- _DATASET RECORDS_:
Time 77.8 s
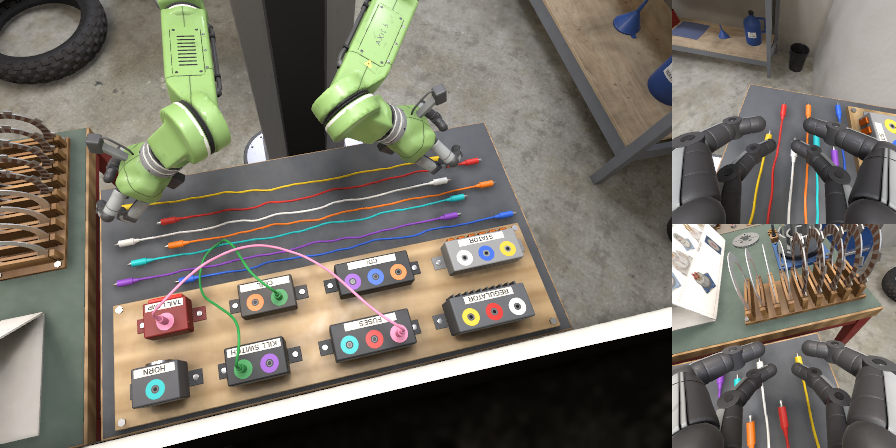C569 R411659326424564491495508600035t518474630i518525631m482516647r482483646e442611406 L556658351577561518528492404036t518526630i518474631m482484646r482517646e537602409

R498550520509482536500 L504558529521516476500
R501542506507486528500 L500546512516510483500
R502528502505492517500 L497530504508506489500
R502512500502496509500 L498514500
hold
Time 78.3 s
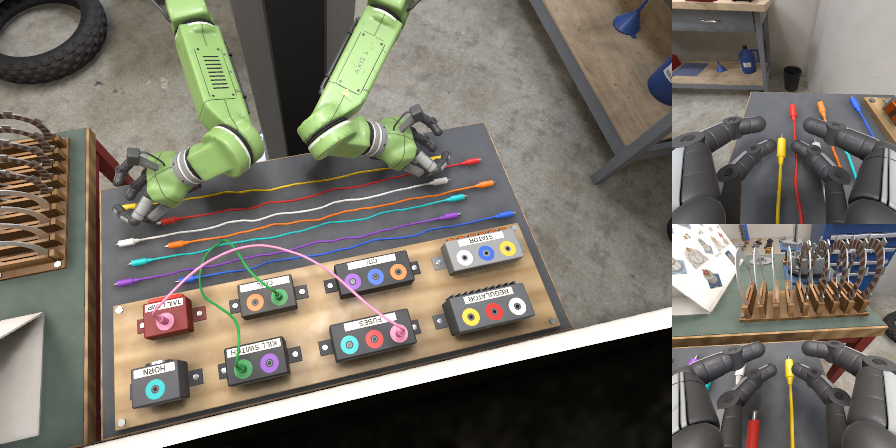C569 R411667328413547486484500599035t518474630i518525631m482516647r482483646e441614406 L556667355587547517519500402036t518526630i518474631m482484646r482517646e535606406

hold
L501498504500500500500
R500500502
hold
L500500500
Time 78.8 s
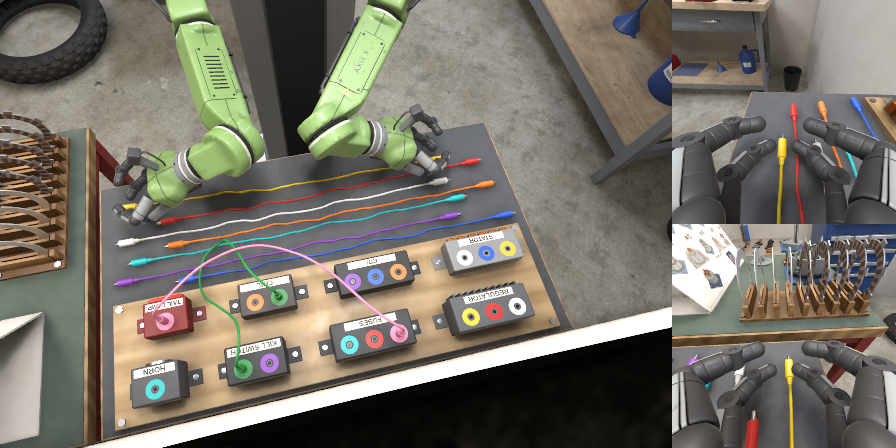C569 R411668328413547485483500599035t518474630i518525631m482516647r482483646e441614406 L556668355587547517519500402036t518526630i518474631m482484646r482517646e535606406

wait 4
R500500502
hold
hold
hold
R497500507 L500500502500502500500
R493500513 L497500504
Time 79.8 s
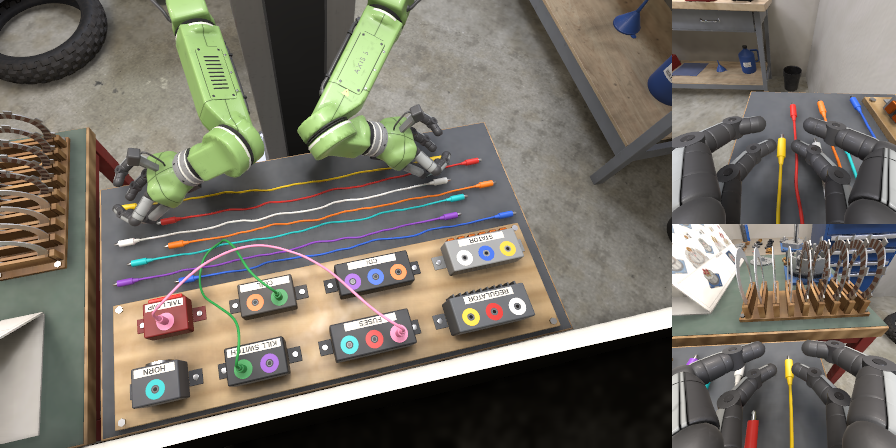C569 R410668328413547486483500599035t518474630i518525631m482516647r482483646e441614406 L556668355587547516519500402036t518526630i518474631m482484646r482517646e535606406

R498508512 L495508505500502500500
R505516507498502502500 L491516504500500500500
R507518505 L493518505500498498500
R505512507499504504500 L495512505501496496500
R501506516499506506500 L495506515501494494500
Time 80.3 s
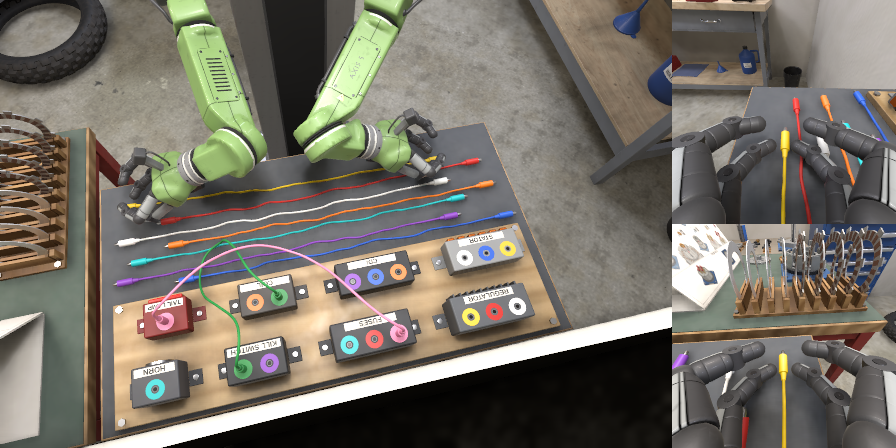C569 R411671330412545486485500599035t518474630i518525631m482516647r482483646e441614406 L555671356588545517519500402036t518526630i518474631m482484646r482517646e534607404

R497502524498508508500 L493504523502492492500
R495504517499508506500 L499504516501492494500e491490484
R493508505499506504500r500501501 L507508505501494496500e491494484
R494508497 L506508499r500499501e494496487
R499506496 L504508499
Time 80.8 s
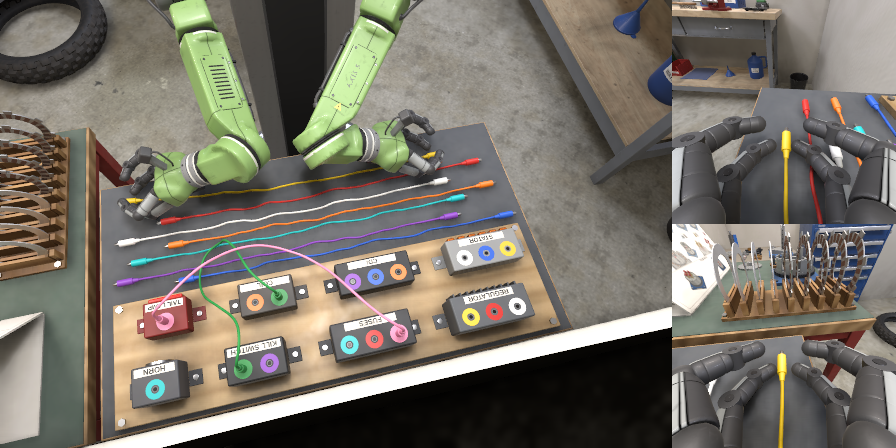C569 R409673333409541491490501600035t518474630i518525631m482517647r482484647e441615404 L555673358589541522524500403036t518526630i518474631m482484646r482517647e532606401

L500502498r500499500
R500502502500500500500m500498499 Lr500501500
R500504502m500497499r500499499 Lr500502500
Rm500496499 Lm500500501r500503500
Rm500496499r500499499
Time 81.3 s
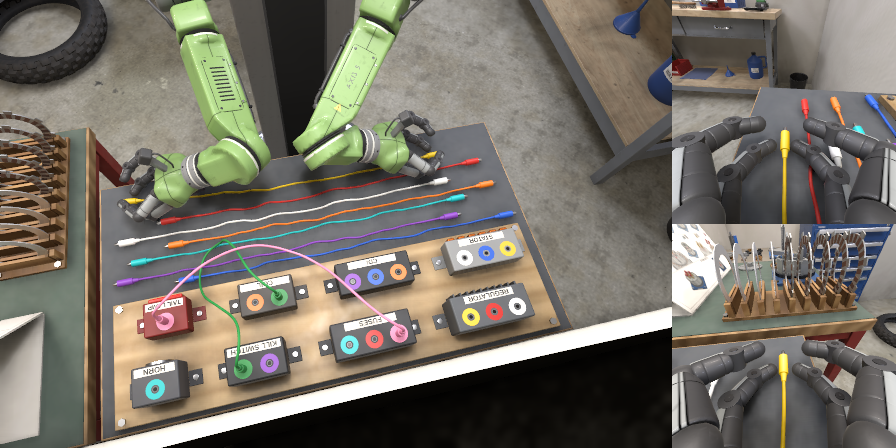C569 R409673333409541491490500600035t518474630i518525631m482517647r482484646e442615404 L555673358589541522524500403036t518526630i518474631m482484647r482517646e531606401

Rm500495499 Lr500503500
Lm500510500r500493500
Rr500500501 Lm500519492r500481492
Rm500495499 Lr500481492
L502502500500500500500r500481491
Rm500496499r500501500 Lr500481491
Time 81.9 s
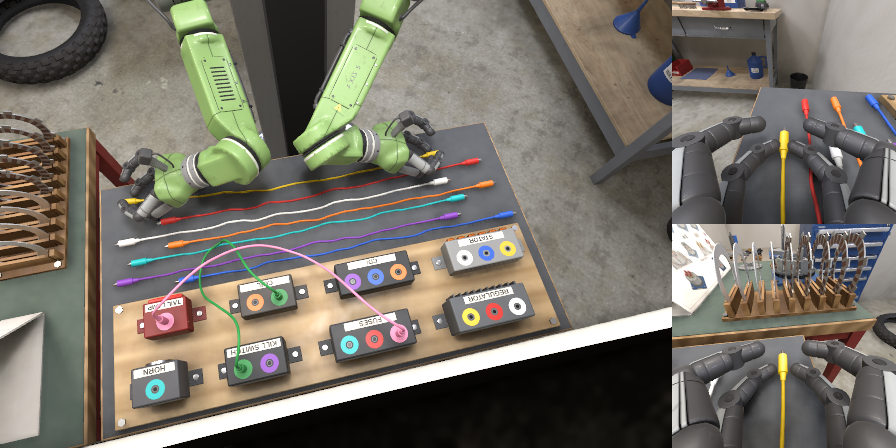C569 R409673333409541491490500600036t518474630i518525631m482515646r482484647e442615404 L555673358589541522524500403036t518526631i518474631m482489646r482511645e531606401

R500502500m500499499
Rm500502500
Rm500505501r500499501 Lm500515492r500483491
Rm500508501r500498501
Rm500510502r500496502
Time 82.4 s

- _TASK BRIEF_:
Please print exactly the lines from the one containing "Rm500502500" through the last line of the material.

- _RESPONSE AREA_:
Rm500502500
Rm500505501r500499501 Lm500515492r500483491
Rm500508501r500498501
Rm500510502r500496502
Time 82.4 s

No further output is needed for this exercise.